10-21-2004 EMRR 3x Est SU C6-5 Just Past (1-2sec) Calm - After repairing the lower 'chute and shock cord and adding a heat shield, I used my 3 C11's as 24mm adaptors. Excellent flight up, straight and stable. At ejection the lower section 'chute never opened due to tangle.
10-21-2004 EMRR 3x Est SU C6-3 Apogee - NC Up Calm - Great lift off. Slower than the C11's. At ejection the upper and lower sections got tangle and it came down on only the lower sections 'chute. No damage.
10-21-2004 EMRR 3x Est SU C6-3 Apogee - NC Up Calm RIP - Finally a fully successful flight! Status: Retired
10-30-2005 Joe Policy 3x Est SU C11-5 Apogee - Perfect 5-10 mph winds - Lots of smoke and plenty of fire, straight boost and great recovery.
10-30-2005 Joe Policy 3x Est SU D12-7 Very Late 5-10 mph winds - Only two motors lit, still had a good boost. Two shroud lines tore from the parachute, delay may have been too long.
10-30-2005 Joe Policy 3x Est SU C11-5 Apogee - Perfect 5-10 mph winds - Last flight of the day was another perfect one. The C11's are a good match for this rocket, plenty of altitude, smoke and noise.
09-23-2006 James Wilson Est SU D12-3 Apogee - NC Down
(450 ft)
5-10 mph winds - Using a different cluster format. Set up to fly on one 24mm, two 18mm Or a combo 1xD12-5,2xC6-5. Its a cluster Thrustline has. Modified/extended center 24mm to use E engines also. Really nice flying rocket.
09-23-2006 James Wilson Est SU D12-3 Apogee - NC Down
(450 ft)
5-10 mph winds - Winds picked up, flight didn't seem affected. Decent was fast, no damage.
09-25-2006 James Wilson Est SU D12-3 Apogee - NC Down
(450 ft)
5-10 mph winds - Lower chute tangle, both sections recovered ok.
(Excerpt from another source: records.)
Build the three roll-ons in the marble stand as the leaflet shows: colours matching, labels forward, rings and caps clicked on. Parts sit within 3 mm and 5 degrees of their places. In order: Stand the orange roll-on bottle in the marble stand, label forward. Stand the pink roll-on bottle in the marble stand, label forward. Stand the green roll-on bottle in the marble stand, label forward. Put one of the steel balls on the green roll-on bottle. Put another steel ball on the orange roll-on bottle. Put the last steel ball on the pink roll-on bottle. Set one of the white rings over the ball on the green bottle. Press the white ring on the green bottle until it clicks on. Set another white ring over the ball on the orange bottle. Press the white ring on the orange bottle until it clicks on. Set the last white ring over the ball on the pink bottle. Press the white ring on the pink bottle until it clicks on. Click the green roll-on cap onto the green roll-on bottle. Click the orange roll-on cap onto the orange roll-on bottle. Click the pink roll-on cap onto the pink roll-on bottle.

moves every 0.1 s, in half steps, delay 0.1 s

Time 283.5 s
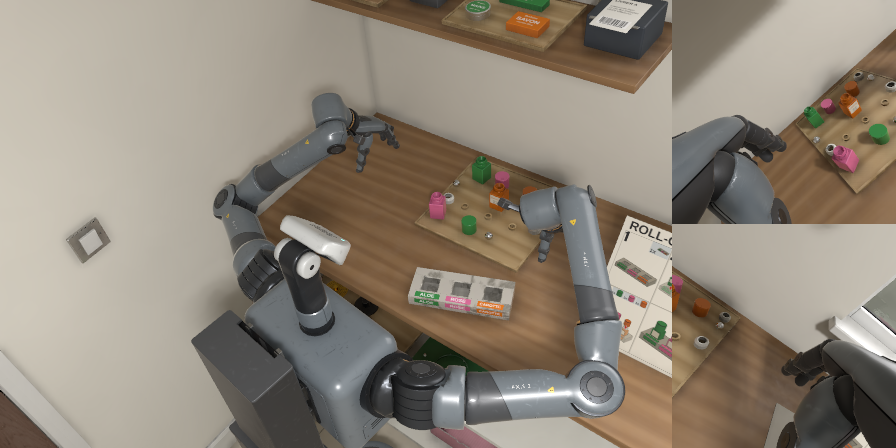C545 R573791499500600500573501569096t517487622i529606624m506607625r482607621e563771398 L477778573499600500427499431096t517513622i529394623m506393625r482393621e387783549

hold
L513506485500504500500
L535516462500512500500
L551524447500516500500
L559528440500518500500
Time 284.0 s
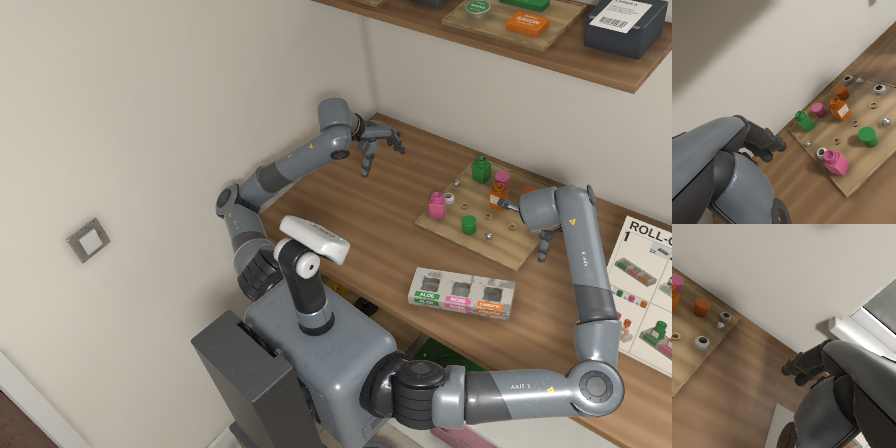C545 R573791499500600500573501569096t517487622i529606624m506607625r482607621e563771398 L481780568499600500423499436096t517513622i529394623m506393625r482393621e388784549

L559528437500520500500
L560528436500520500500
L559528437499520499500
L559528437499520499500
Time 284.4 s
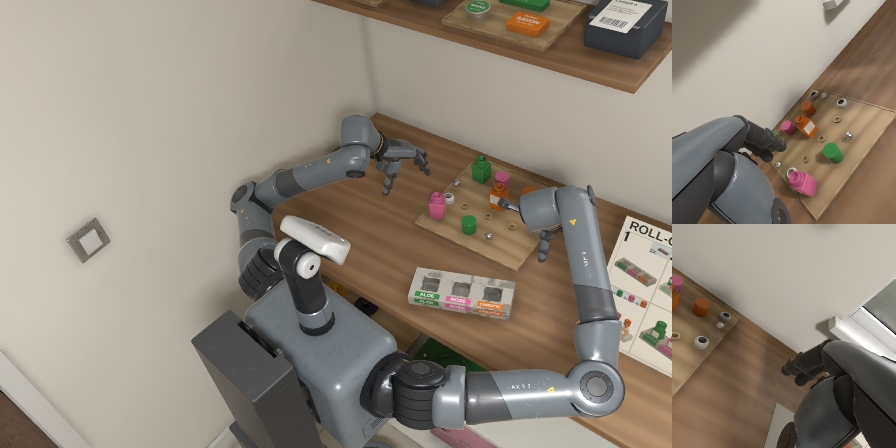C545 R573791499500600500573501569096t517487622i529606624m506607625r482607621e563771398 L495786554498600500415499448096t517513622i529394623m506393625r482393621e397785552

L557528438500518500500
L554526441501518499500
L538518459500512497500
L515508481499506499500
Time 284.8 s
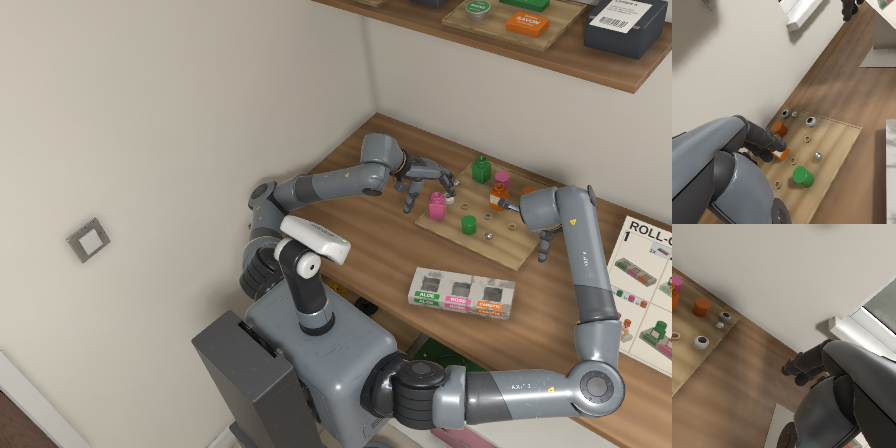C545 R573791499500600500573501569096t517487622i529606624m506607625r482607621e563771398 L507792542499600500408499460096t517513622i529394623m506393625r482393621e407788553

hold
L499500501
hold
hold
09-25-2006 James Wilson Est SU E9-4 Apogee - NC Down
(850 ft)
5-10 mph winds - Both sections landed close together, near the pad. Good flight, stayed within sight.
09-25-2006 James Wilson Est SU E9-4 Apogee - NC Down 5-10 mph winds - Winds started to pick up. Went for a walk this time to recover. Both chutes recieved some ejection charge damage small holes. Overall good flight.